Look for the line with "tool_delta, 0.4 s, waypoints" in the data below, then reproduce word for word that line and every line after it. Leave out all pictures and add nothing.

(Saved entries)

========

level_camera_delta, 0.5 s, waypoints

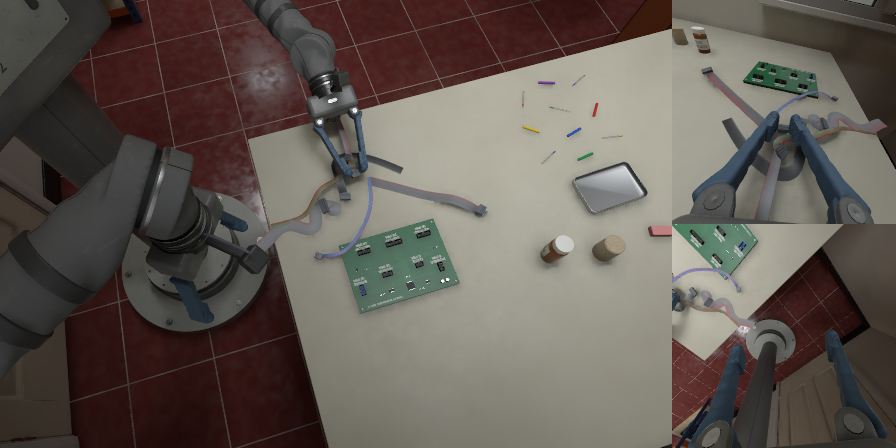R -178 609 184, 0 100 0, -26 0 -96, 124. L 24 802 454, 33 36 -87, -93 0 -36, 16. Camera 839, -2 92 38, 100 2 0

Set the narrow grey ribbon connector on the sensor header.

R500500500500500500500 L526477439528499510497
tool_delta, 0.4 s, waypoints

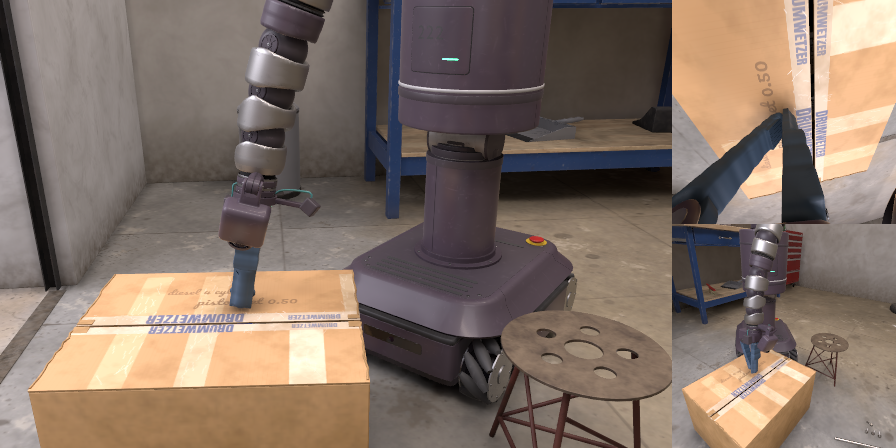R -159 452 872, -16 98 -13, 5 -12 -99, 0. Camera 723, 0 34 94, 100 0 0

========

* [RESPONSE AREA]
tool_delta, 0.4 s, waypoints

R -159 452 872, -16 98 -13, 5 -12 -99, 0. Camera 723, 0 34 94, 100 0 0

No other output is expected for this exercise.